Educational gaming is a well-known concept in educational technology by now, though many schools have yet to implement it in their classrooms. But as experts often agree, gaming can have a positive effect on student achievement and engagement.
The focus should not be solely on games, but on good games, said Dan White, CEO and a founding partner of Filament Games. Filament aims to merge best practices from learning with best practices from commercial game development to leverage the power of games and technology for learning fully.
“The question of ‘how’ is important, because this isn’t yet a part of mainstream reality for us,” he said.
Effective games use specific learning objectives in which students perform certain actions. Empowered identity is another component: Students are put in roles that give them access to those learning objectives. Games also need interactive systems that interest students and motivate them to interact with the game in order to master the learning objectives.
(Next page: What educational gaming offers students; how teachers can use games in the classroom)
Games offer:
Hands-on experiences, including situated learning that educates students as they become involved. Games are the definition of experience.

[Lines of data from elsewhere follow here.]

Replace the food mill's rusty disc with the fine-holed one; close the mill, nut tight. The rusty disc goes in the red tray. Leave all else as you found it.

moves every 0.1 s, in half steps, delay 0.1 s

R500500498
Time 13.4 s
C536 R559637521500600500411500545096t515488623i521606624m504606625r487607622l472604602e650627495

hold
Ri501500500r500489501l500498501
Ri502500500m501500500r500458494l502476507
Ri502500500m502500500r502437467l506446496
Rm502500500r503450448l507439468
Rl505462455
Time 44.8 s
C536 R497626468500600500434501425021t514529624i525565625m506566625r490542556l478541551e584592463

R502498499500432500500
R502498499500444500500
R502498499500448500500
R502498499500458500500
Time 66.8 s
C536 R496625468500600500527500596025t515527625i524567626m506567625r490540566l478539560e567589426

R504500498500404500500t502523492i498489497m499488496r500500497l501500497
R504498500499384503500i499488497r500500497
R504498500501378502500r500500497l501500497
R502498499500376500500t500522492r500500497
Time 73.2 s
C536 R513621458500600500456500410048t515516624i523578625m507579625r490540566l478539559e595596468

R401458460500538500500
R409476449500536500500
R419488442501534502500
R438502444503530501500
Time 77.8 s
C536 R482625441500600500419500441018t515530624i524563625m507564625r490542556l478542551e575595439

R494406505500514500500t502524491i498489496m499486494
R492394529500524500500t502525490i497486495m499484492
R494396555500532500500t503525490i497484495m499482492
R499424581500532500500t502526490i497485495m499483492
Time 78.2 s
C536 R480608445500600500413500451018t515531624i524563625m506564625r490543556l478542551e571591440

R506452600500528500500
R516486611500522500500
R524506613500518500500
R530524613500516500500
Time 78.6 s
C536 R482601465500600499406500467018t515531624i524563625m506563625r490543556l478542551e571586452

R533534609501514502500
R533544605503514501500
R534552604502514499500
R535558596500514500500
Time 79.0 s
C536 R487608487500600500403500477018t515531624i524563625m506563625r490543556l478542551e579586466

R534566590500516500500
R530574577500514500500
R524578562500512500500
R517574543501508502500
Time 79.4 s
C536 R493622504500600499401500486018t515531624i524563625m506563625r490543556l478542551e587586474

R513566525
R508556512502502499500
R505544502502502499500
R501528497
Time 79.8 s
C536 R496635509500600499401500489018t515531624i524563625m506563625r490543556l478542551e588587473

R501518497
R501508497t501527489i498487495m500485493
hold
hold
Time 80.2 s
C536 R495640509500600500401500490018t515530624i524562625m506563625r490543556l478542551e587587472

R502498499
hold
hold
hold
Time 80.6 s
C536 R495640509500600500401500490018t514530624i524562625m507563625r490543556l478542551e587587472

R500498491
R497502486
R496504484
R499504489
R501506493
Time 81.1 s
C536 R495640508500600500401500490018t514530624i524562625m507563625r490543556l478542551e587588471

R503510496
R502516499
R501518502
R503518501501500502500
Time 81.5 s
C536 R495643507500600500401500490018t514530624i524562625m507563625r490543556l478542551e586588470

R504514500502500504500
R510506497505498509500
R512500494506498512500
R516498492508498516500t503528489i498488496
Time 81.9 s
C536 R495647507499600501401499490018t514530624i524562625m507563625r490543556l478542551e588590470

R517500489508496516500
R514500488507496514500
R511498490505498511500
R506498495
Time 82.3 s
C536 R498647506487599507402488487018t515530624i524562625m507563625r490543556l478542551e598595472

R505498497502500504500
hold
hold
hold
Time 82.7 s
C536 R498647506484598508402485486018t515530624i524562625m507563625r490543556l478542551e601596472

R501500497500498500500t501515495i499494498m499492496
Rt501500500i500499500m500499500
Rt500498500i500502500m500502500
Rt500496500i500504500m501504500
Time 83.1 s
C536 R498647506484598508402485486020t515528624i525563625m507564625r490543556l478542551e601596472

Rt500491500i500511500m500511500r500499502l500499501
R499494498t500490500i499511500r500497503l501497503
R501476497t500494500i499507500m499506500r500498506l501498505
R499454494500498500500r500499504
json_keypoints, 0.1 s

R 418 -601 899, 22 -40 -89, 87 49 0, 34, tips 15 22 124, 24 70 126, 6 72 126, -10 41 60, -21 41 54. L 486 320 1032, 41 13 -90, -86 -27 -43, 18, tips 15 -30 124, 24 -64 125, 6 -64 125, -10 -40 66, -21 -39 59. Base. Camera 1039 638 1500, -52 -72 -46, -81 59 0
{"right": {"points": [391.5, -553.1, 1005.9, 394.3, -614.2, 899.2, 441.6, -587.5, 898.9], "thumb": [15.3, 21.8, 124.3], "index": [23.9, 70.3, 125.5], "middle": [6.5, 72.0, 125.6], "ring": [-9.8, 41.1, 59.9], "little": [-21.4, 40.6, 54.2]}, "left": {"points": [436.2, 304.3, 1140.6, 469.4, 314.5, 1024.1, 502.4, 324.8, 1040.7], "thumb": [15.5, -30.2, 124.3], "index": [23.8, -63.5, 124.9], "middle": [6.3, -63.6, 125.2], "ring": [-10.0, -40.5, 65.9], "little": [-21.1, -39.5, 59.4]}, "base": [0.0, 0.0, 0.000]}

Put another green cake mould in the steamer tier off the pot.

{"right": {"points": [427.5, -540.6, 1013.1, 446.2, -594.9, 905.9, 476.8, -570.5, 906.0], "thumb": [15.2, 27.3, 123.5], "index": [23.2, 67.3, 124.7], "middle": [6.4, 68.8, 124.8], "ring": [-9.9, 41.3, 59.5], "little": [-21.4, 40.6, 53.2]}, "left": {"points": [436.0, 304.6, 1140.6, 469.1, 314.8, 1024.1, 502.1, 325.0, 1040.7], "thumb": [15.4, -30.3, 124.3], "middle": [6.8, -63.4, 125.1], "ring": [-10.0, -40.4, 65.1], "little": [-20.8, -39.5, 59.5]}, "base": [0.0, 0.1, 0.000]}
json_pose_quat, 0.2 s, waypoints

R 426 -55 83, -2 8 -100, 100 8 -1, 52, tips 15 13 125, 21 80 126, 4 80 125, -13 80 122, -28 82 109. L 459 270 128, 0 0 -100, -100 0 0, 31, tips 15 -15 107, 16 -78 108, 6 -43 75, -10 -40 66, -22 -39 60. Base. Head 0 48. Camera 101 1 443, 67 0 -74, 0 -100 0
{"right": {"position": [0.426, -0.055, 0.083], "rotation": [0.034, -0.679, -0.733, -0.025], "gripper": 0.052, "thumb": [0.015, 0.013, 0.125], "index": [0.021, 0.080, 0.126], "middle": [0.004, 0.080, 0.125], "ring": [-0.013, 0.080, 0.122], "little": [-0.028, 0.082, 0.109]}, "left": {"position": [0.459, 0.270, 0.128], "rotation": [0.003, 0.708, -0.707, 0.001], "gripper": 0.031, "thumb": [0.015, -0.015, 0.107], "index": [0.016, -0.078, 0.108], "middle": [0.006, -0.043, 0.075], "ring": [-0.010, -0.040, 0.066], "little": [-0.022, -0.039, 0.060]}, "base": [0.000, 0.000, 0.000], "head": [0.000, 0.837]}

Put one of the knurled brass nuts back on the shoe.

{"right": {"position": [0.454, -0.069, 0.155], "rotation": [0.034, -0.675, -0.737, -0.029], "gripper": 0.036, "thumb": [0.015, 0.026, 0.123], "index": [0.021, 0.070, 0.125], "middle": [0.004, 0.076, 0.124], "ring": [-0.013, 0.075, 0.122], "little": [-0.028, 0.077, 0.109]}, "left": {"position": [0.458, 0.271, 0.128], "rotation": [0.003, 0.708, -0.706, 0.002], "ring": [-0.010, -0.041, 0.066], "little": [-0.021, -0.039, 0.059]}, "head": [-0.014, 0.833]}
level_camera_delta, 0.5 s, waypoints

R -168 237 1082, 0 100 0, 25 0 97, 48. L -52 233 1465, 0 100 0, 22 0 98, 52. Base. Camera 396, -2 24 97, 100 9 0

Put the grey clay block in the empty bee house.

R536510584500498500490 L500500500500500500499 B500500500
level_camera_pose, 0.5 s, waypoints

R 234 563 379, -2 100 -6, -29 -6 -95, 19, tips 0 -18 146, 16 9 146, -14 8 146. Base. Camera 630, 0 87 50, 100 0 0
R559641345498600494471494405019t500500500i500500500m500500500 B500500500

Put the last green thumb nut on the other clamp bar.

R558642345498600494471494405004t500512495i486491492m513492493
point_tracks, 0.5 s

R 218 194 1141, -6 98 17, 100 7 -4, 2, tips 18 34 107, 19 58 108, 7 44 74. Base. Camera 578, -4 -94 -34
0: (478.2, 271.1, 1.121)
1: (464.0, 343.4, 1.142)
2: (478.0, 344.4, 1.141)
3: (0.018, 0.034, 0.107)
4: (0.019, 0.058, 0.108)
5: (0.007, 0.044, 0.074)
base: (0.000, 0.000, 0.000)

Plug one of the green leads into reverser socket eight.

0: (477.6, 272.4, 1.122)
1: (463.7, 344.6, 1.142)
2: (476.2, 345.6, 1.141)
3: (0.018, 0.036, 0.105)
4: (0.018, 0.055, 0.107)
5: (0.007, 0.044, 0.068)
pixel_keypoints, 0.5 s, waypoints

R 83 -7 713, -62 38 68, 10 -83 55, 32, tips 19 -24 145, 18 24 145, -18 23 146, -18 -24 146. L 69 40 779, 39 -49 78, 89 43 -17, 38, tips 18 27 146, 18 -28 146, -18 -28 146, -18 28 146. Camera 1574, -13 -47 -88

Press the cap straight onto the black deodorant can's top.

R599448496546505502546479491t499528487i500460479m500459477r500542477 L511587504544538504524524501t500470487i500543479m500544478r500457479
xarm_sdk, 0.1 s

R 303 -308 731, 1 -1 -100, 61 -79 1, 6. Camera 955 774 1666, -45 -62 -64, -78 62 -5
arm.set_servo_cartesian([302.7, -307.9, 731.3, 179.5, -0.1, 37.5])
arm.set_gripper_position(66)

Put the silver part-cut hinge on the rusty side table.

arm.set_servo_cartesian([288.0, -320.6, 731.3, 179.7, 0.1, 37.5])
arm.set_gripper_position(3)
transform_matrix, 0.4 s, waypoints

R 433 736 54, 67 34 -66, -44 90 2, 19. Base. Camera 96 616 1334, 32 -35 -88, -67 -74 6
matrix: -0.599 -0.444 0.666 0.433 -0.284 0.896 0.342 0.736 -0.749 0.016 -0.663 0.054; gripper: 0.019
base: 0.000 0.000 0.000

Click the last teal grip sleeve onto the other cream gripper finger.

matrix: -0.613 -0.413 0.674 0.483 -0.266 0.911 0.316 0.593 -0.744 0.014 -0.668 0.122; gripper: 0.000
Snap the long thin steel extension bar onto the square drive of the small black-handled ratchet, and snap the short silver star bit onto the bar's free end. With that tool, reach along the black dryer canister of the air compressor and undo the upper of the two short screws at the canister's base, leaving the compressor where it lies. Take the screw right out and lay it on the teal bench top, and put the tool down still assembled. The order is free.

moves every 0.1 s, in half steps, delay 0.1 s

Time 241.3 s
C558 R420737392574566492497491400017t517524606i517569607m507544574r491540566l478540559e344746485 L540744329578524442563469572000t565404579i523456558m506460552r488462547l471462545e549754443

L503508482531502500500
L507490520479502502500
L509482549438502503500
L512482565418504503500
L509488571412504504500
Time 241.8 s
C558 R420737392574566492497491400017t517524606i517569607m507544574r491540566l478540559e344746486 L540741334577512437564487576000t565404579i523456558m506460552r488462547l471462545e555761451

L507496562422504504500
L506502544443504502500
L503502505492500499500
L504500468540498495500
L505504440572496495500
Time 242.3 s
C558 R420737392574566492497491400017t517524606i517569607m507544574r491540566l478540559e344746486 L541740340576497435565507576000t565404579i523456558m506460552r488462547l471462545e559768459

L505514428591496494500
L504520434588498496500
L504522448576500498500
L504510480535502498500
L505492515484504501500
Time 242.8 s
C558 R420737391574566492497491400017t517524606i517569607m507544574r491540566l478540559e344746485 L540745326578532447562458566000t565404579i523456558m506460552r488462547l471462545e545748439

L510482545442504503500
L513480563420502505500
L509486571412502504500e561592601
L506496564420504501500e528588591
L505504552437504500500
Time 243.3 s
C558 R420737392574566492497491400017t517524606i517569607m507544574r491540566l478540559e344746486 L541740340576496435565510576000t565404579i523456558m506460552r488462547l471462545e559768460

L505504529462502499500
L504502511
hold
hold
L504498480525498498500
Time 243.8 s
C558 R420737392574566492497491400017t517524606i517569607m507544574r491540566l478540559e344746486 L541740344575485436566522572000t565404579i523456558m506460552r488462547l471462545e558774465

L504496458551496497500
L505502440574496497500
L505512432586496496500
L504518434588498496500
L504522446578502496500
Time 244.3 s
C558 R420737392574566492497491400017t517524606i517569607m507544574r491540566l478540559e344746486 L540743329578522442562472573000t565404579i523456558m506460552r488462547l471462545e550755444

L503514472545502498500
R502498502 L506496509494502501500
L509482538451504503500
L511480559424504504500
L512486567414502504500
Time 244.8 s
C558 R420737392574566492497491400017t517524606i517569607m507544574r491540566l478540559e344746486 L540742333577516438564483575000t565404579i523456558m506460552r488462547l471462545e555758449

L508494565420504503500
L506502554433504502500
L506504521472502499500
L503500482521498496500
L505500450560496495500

Learning before experience is gained: Video games give students the opportunity to do something before they realize they know how to do it. Students learn through a process of trial and error, and using video games, students have a two-way interactive and have an opportunity to provide “input” into the game and evaluate the outcomes.
Challenge and reward: “When people stop being challenged, they quit,” White said. The challenge-and-reward aspect of video games involves what is known as the “zone of proximal development,” which is the area between what a person can do alone and what they can’t yet do. Good games challenge students to the edge of their abilities, yet still give students what they need to succeed. “Doable” challenges are extremely motivating, and this, White said, is where video games really excel. Students might go through several try-and-fail challenges before they succeed, but once they succeed, they are instantly rewarded.
Games are a medium, which essentially makes them a blank canvas, White said. Print applications are going away, and “this is where educational games have the opportunity to be disruptive,” White said. “It’s a digital opportunity.”
The next step is to prove that educational gaming works, and the way to prove that something works, White said, has traditionally been to judge whether someone performs better on a test after engaging with a type of intervention. The easiest way to prove that is to design an intervention like the test that will follow it.
But video games are different, and educators must focus on how the games teach and how students express their knowledge after they have played a game, White said.
Teachers should play games first to become familiar with what students will be playing, said Tammie Schrader, a science teacher at Cheney Middle School in Washington state and an adjunct science instructor at Gonzaga University.
Because students often have more technical expertise when it comes to video games, teachers should be willing to let students take over a bit of classroom control and help their peers or offer tips and suggestions.
“The engagement was amazing,” Schrader said, adding that her students with individual education plans did the best with the games. In fact, those students interacted with classmates in a way they never had before, and they interacted better with the information presented in the games than did their peers. One student in particular, Schrader said, came out of his shell and thrived while playing the game.
“It was really interesting and it was really great to see him, because this is a student who historically doesn’t engage much,” she said.
Logistically, thinking in advance about computer lab sign-up procedures, as well as login or other technical issues, and forming a backup and a second backup plan will help, Schrader added.
Letting students converse and toss ideas around during and after game-playing will most likely lead to higher-level conversations about what certain successes or restrictions within the game mean in the larger scheme of things, she said.